Articles by Ariane C. C. van Spreeuwel in JoVE
Engineering Skelettmuskulatur Vävnader från murinceller myoblast progenitorceller och tillämpning av elektrisk stimulering Daisy W. J. van der Schaft1, Ariane C. C. van Spreeuwel1, Kristel J. M. Boonen1, Marloes L. P. Langelaan1, Carlijn V. C. Bouten1, Frank P. T. Baaijens1 1Department of Biomedical Engineering, Soft Tissue Biomechanics and Engineering, Eindhoven University of Technology, The Netherlands Konstruerad muskelvävnad har stor potential i regenerativ medicin, som sjukdomsmodell och även som en alternativ källa för kött. Här beskriver vi konstruktion av en muskel konstruktion, i detta fall från stamceller mus myoblast celler, och stimulering av elektriska pulser.

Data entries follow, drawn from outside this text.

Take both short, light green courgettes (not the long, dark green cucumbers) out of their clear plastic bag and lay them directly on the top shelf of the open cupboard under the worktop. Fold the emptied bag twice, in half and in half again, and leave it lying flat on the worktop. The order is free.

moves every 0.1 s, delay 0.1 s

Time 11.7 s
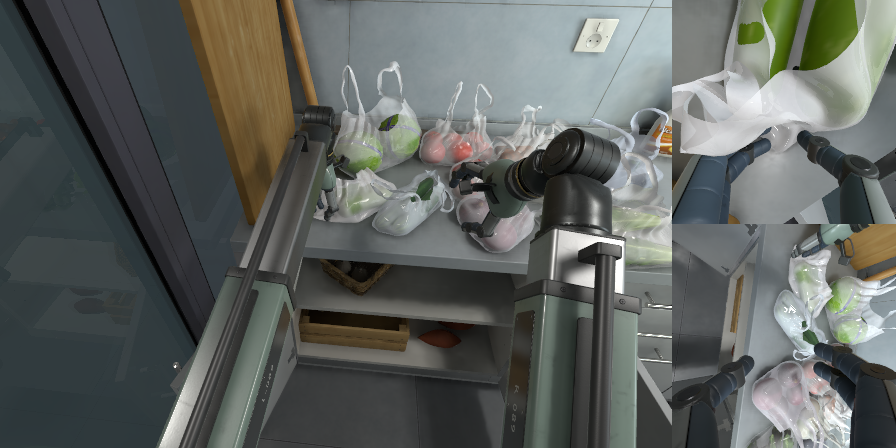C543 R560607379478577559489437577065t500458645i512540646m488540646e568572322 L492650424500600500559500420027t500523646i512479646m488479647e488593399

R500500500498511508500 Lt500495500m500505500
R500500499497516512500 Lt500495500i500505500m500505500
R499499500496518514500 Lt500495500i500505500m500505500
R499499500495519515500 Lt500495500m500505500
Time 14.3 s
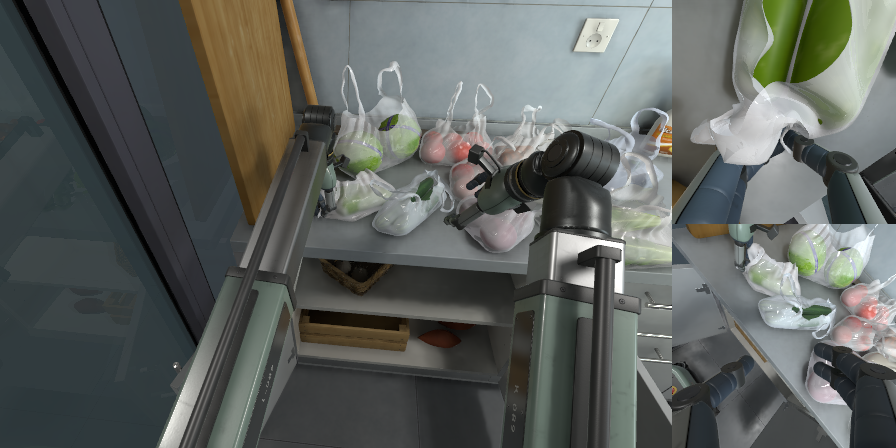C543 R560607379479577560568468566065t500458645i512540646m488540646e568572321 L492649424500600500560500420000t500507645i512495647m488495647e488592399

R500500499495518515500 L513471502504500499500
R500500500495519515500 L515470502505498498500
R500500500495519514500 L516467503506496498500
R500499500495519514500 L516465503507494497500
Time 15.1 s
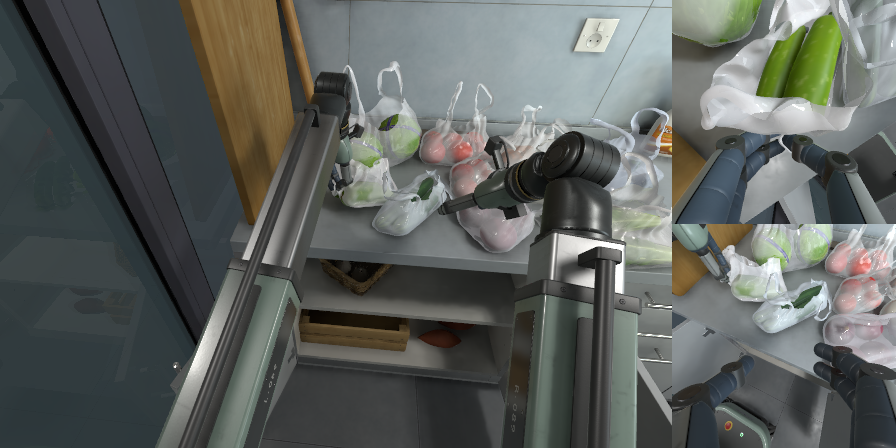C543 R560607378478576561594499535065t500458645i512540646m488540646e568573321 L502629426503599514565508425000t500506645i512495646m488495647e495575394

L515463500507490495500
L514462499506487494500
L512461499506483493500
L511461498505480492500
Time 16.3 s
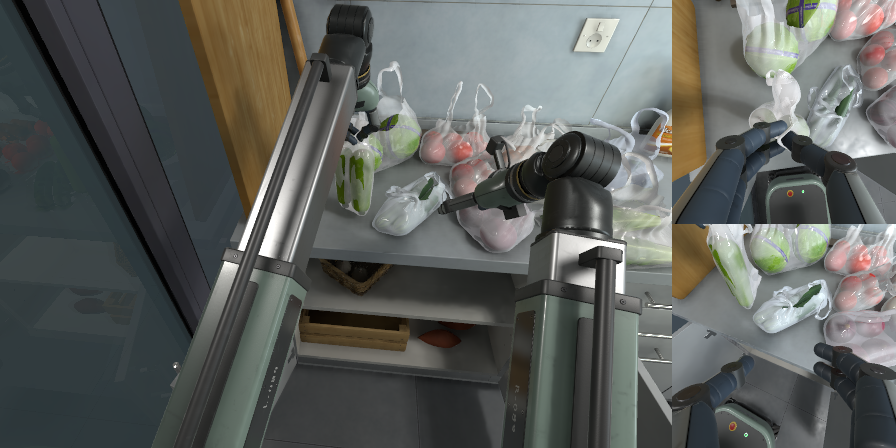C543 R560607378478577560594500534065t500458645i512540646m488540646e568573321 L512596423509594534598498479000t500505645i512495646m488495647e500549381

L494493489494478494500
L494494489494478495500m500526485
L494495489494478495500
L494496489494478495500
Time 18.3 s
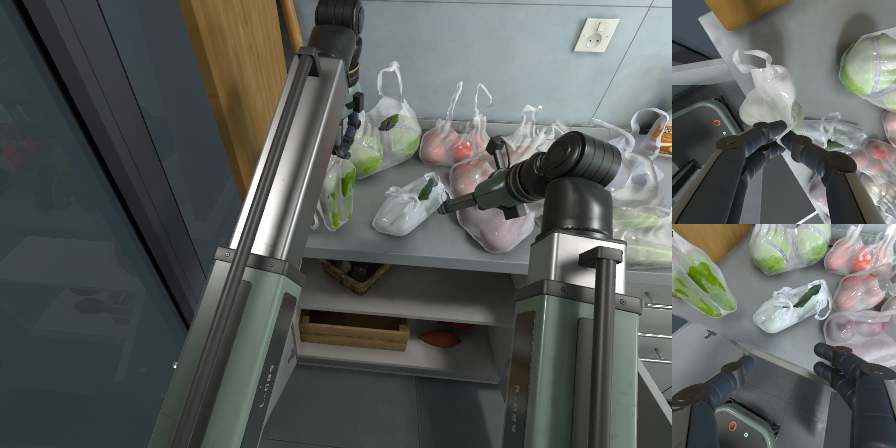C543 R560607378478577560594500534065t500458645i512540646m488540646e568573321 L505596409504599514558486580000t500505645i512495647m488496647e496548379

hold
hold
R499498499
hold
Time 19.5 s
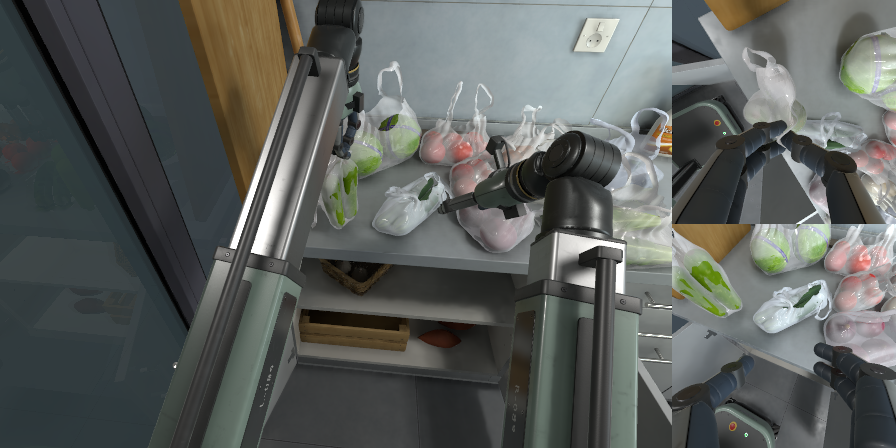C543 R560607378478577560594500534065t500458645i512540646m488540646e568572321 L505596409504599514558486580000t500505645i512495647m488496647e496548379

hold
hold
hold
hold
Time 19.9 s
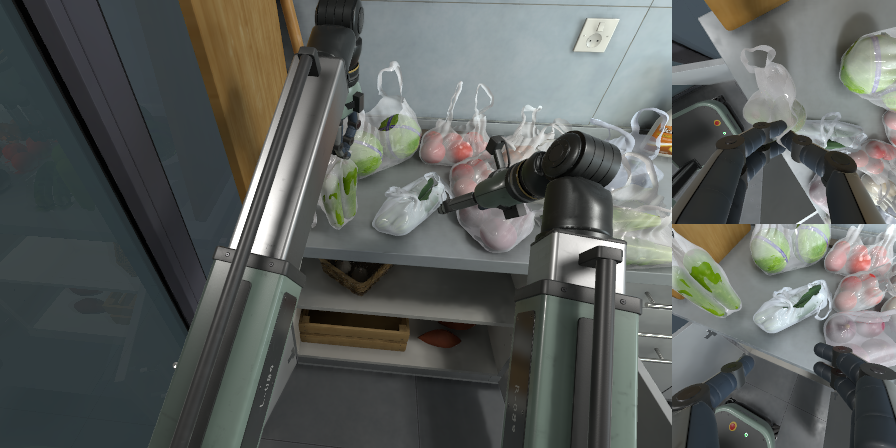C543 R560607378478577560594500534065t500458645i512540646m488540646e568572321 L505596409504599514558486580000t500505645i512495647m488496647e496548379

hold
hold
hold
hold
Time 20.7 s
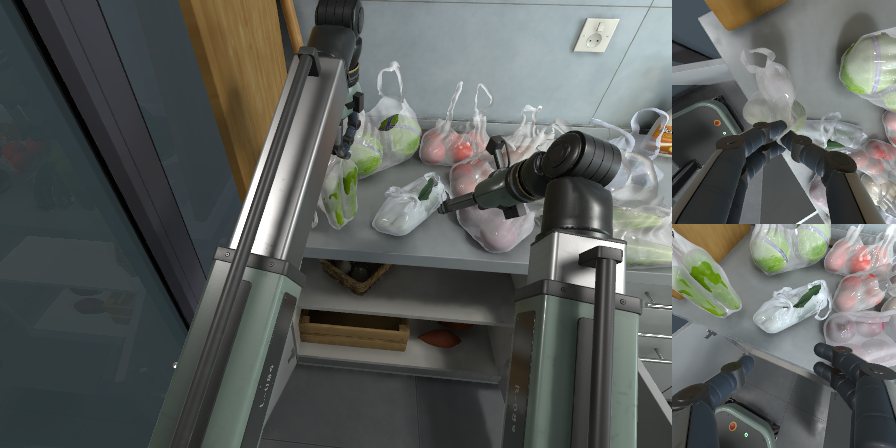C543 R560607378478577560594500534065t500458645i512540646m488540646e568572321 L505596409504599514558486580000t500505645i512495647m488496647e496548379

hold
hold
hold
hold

Other articles by Ariane C. C. van Spreeuwel on PubMed
Mechanoregulation of Vascularization in Aligned Tissue-engineered Muscle: a Role for Vascular Endothelial Growth Factor Tissue Engineering. Part A. Nov, 2011 | Pubmed ID: 21702712 Skeletal muscle tissue engineering has major promise for regenerative treatment of patients suffering from muscle loss due to, for example, traumatic injury, but faces considerable challenges to progress toward clinical application. In the present study the creation of an aligned prevascularized muscle tissue was addressed. We hypothesized that an aligned vascularized three-dimensional (3D) muscle tissue can be induced in vitro by merely using uniaxial stress. The present study showed that not only do endothelial cells and muscle cells independently align in the direction of uniaxial stress in a hydrogel-based 3D culture system, but also, more importantly, the endothelial cells in the co-cultured 3D constructs organized into vascular structures. Strikingly, in these cultures no additional growth factors were needed to induce vascular formation of the endothelial cells. Vascular endothelial growth factor (VEGF) production by the muscle cells was stimulated by the uniaxial stress that develops in the tissue when constrained in one direction. This stress accompanied by VEGF production appeared to play a key role in the organization of the endothelial cells into vessel-like structures.